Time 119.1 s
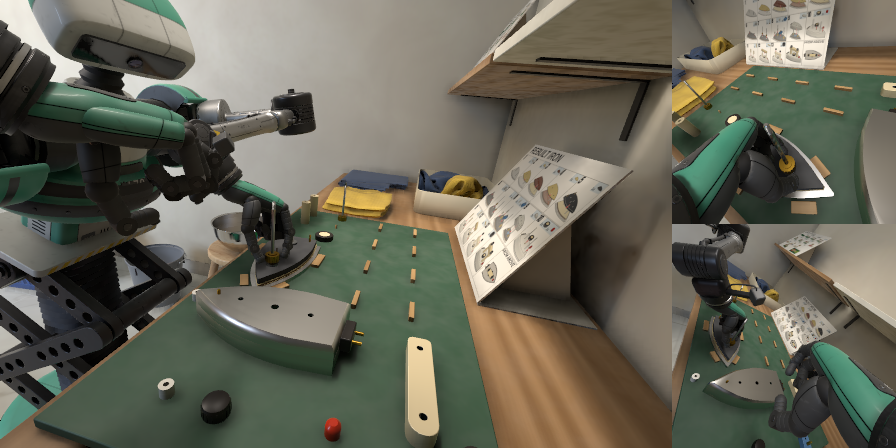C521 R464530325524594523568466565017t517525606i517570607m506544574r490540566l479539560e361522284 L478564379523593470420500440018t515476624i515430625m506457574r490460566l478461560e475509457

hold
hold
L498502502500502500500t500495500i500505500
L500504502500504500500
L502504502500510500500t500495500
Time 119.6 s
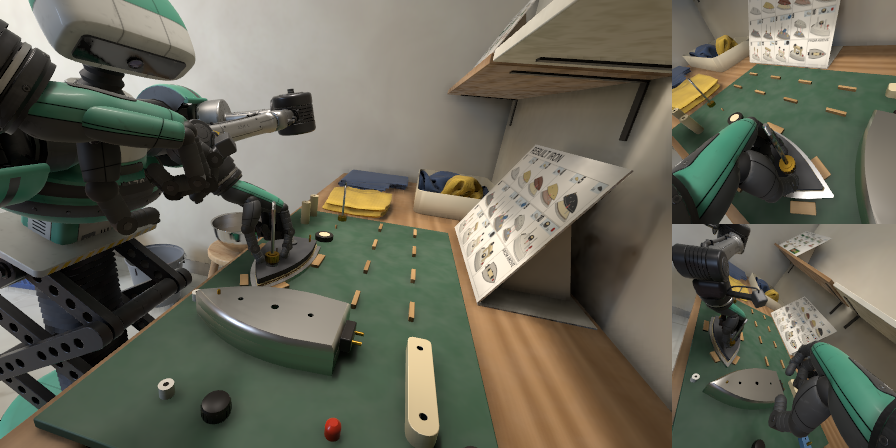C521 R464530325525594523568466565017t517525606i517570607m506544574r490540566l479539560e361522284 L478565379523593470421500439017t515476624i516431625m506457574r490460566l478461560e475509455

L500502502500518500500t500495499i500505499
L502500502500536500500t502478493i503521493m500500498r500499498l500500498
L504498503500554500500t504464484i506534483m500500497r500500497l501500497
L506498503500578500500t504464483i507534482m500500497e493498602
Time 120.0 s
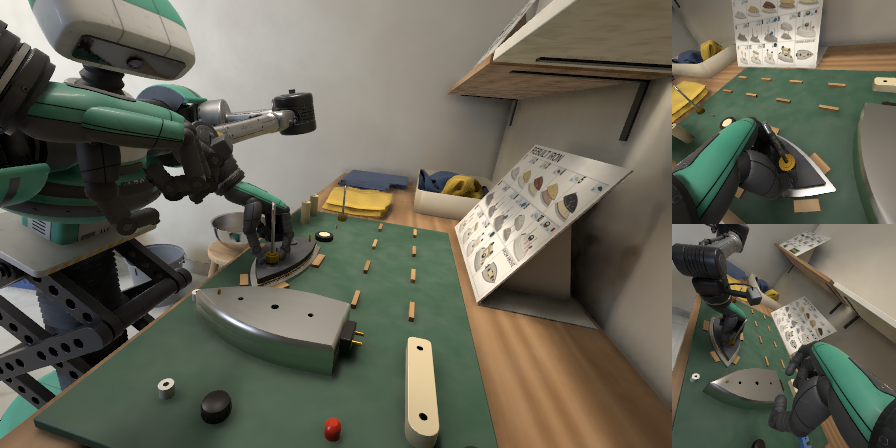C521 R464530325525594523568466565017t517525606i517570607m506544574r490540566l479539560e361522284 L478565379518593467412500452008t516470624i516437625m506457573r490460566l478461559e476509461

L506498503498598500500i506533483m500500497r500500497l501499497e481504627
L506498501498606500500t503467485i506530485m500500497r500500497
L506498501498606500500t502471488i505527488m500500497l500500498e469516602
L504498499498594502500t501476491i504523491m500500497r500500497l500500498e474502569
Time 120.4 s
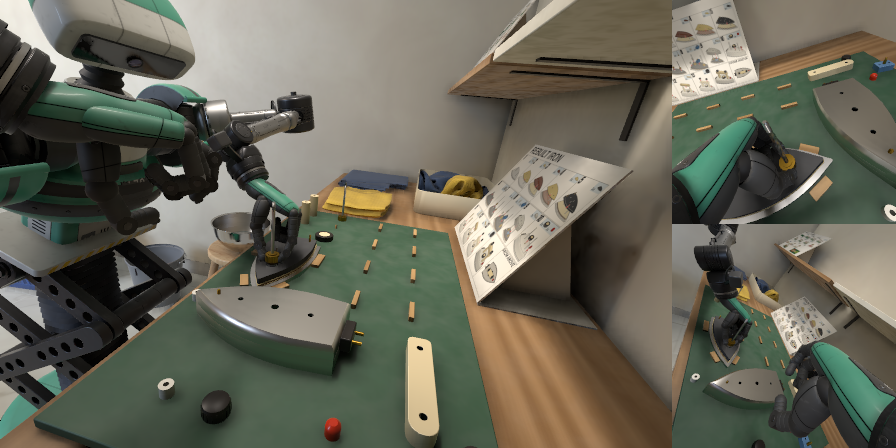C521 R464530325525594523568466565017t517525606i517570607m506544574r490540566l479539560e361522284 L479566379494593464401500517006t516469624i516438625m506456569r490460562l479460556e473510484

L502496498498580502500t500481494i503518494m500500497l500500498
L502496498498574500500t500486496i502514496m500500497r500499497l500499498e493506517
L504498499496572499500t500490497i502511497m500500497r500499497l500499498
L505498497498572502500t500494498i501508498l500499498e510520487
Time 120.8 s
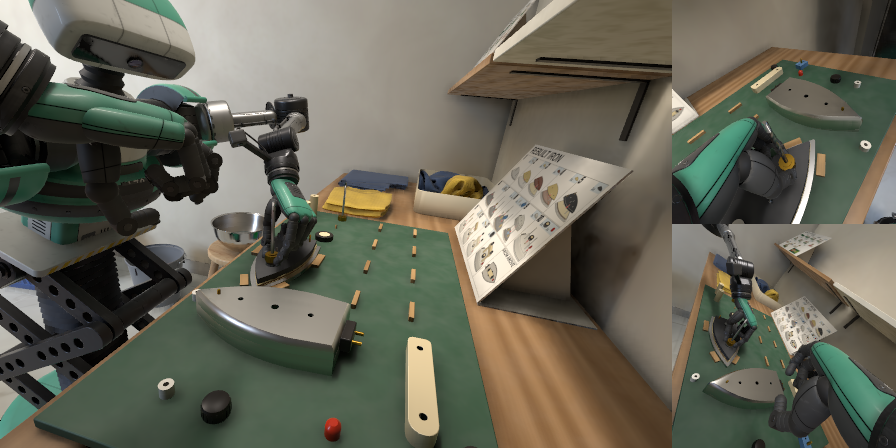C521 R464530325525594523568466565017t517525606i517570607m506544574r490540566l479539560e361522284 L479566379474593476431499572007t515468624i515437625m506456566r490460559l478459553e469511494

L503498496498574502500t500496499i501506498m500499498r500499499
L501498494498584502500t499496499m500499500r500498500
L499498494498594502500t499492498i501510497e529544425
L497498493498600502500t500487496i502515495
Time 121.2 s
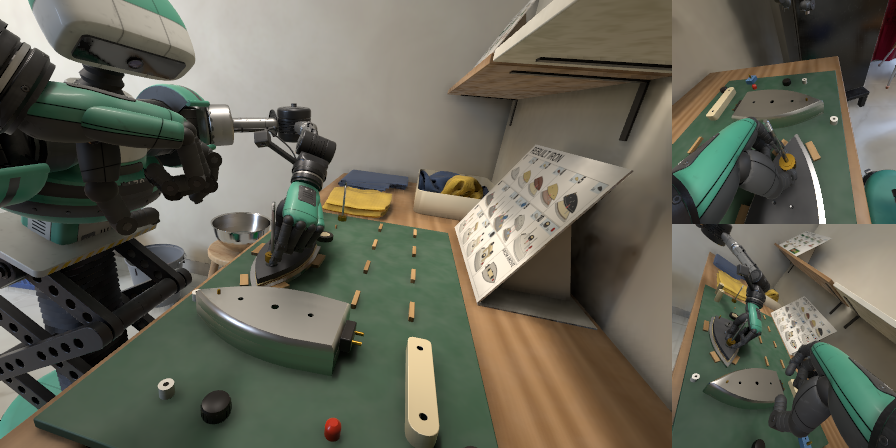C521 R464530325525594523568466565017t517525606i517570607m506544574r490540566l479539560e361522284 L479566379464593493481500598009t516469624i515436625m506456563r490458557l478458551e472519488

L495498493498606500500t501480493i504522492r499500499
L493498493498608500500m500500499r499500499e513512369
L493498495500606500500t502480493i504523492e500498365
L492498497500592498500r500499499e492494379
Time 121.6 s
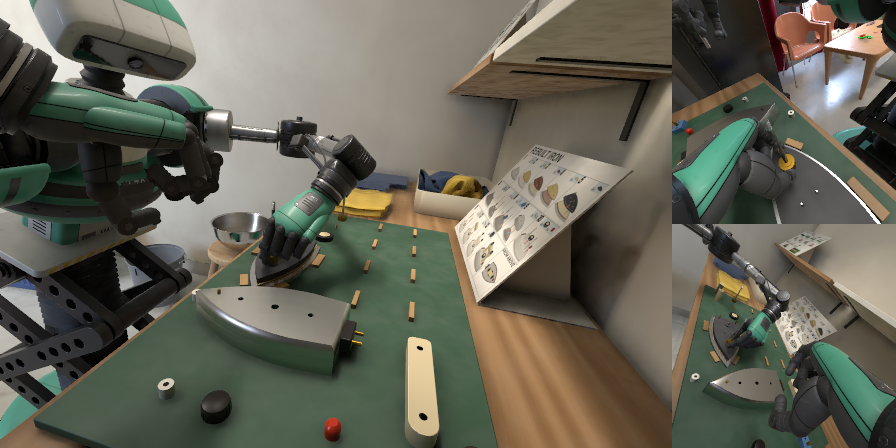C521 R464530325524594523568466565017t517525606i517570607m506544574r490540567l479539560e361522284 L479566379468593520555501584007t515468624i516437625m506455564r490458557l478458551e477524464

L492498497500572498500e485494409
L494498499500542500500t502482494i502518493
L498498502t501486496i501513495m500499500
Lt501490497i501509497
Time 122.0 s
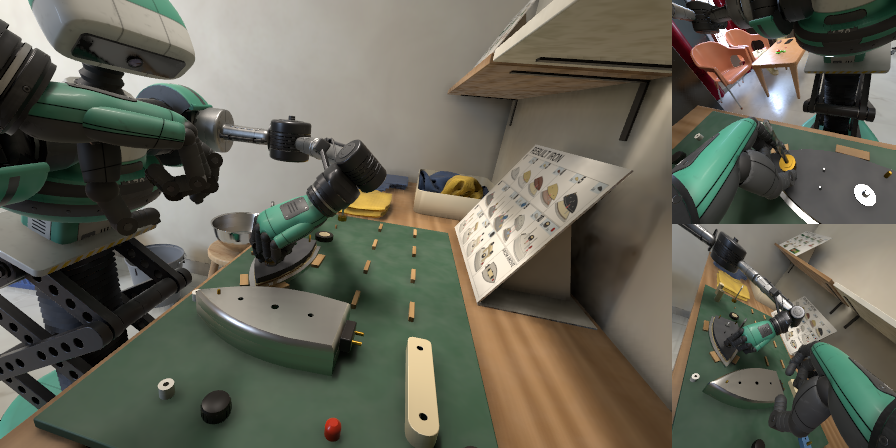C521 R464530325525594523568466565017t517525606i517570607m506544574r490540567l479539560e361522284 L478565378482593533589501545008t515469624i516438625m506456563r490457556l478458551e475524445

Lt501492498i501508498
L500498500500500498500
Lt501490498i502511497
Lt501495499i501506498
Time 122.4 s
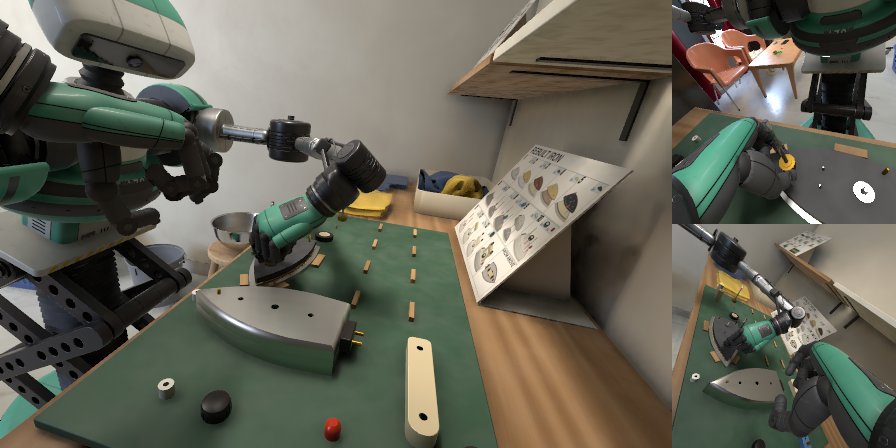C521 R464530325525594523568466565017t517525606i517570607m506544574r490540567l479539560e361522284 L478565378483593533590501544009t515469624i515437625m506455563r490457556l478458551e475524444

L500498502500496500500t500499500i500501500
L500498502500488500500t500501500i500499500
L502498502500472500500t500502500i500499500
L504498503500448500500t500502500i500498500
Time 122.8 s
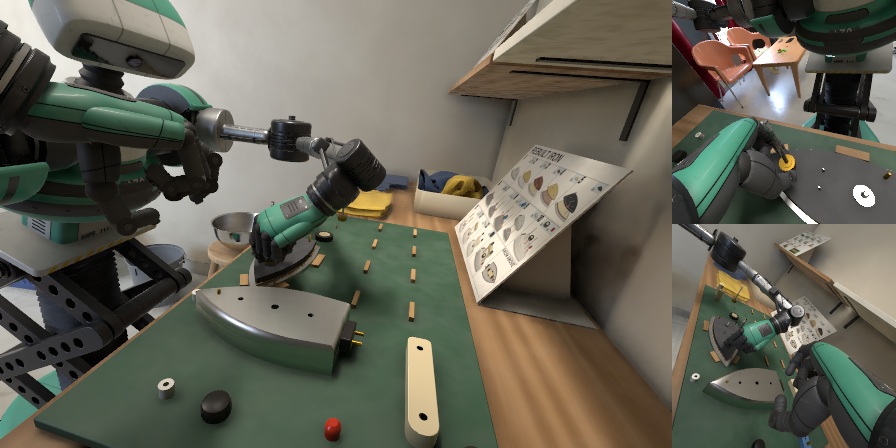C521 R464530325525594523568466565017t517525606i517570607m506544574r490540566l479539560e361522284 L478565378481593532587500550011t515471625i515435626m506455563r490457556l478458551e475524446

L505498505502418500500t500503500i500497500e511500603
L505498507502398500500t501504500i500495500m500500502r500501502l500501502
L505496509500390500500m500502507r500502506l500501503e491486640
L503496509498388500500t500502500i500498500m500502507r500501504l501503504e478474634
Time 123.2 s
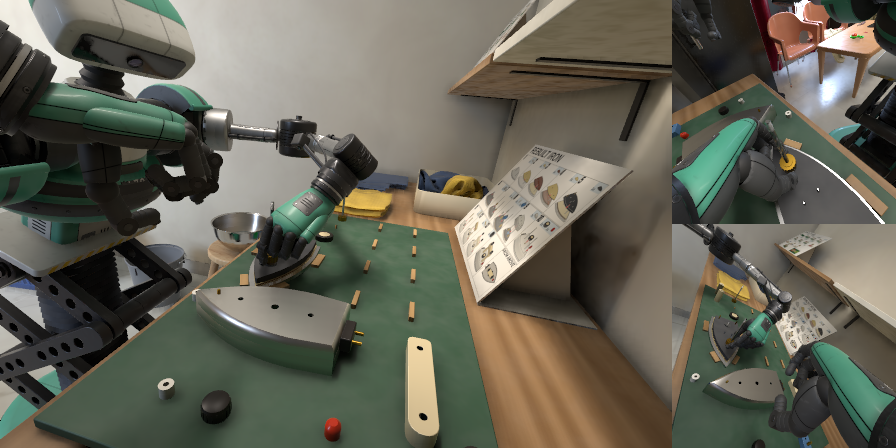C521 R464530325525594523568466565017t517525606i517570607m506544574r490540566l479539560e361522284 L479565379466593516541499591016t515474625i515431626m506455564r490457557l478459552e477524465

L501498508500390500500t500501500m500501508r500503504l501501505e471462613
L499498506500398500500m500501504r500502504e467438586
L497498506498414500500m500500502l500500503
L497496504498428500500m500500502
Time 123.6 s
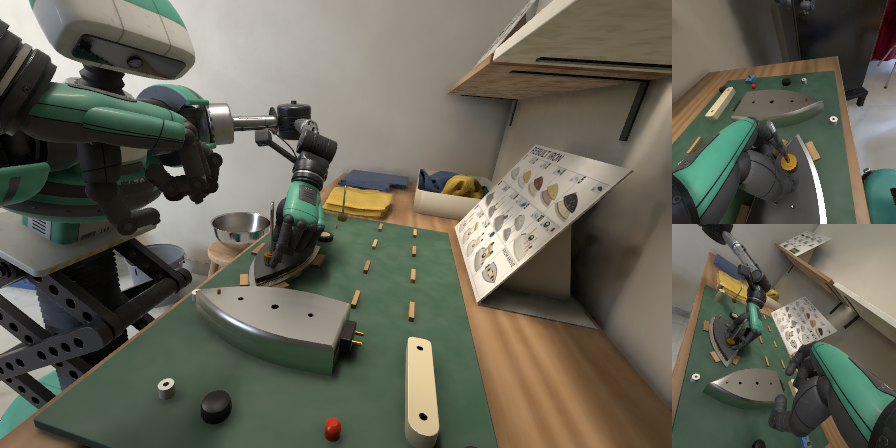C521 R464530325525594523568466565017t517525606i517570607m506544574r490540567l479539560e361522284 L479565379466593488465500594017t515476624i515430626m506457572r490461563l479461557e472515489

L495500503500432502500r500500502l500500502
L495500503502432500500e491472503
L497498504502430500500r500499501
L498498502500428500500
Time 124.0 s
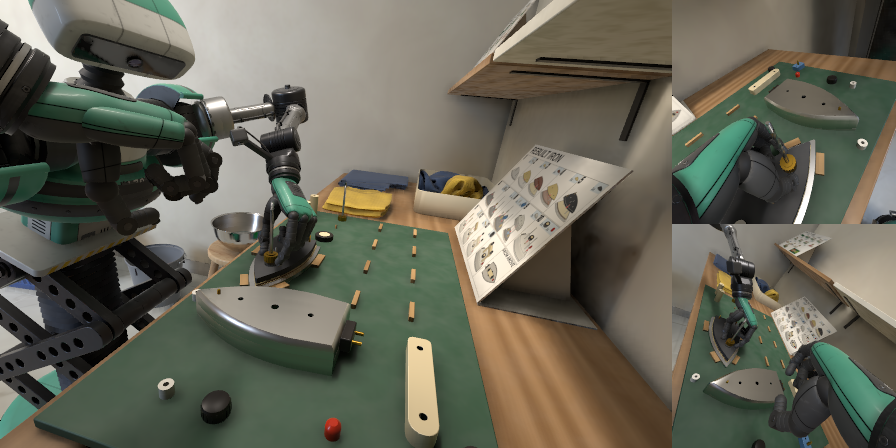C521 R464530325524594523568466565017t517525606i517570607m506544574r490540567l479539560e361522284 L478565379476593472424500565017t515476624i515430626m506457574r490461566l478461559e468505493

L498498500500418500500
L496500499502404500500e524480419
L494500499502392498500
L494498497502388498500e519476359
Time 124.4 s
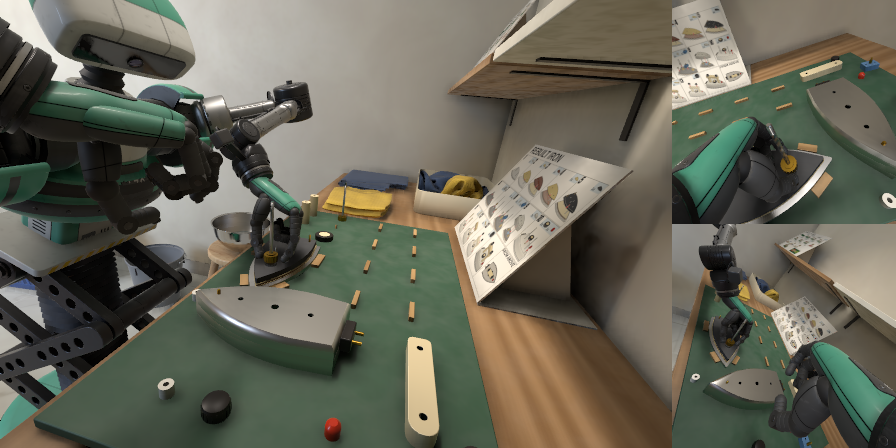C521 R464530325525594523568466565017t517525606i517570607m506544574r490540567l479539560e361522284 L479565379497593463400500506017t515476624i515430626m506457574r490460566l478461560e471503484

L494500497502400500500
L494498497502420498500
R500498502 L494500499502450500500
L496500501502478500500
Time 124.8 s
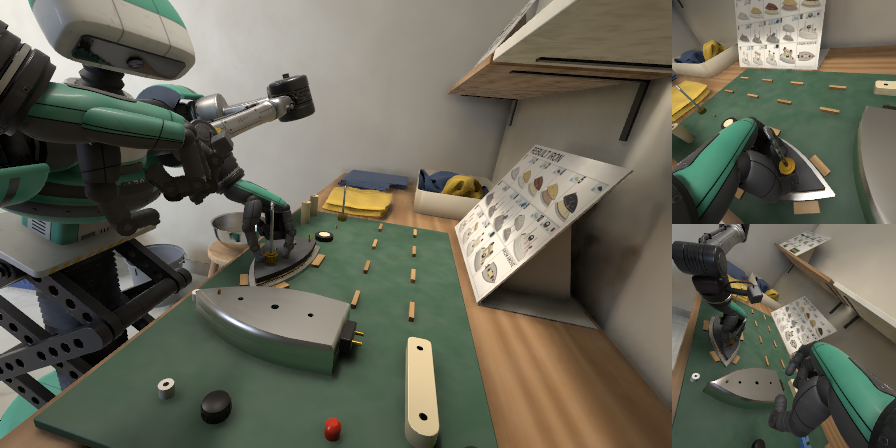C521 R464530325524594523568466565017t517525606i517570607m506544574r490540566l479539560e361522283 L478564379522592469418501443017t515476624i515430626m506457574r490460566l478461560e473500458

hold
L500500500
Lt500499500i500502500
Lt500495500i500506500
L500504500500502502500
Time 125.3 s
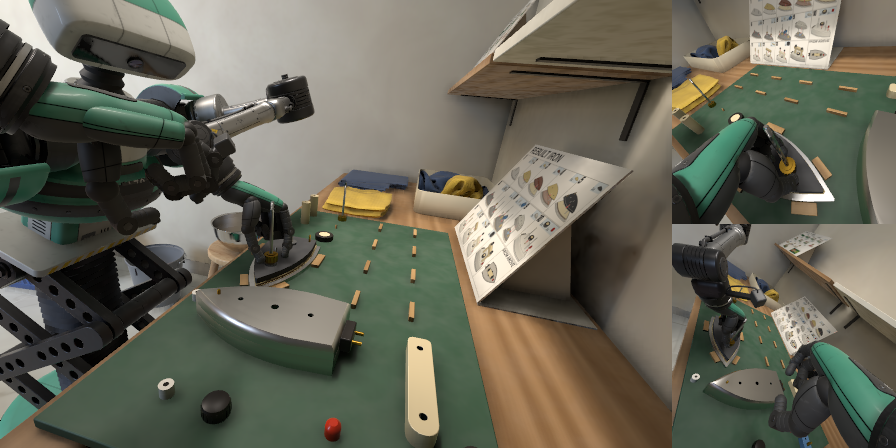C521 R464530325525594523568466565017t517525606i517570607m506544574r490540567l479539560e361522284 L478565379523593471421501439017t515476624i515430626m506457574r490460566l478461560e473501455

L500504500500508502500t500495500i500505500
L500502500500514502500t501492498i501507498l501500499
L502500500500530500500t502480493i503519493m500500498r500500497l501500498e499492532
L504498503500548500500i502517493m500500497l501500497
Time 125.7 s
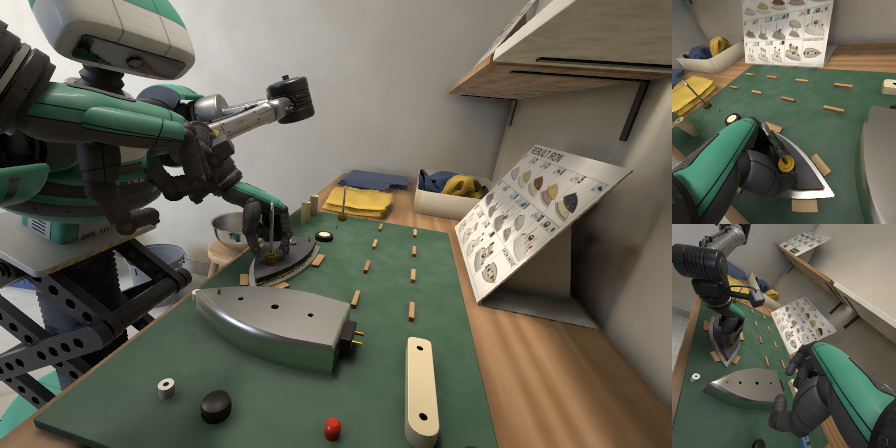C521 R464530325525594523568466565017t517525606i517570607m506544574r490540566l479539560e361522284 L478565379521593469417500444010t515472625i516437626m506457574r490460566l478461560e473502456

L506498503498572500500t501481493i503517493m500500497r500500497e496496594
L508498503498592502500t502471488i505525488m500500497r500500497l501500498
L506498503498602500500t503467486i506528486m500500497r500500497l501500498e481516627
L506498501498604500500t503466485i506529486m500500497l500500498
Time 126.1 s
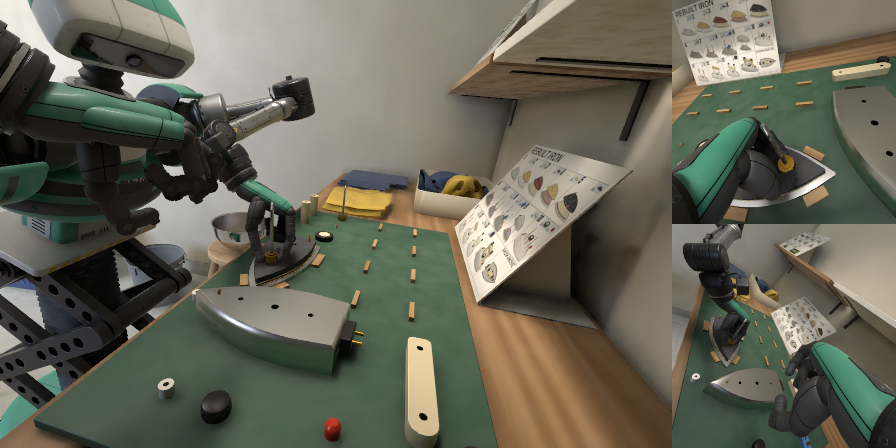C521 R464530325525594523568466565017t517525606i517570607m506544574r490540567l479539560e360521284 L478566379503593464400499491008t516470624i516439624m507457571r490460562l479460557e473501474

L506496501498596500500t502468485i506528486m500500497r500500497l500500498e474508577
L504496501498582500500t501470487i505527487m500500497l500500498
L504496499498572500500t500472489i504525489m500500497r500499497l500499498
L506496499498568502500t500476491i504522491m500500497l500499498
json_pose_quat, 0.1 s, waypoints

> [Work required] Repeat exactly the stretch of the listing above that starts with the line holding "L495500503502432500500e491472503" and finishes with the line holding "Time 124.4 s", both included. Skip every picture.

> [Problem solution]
L495500503502432500500e491472503
L497498504502430500500r500499501
L498498502500428500500
Time 124.0 s
C521 R464530325524594523568466565017t517525606i517570607m506544574r490540567l479539560e361522284 L478565379476593472424500565017t515476624i515430626m506457574r490461566l478461559e468505493

L498498500500418500500
L496500499502404500500e524480419
L494500499502392498500
L494498497502388498500e519476359
Time 124.4 s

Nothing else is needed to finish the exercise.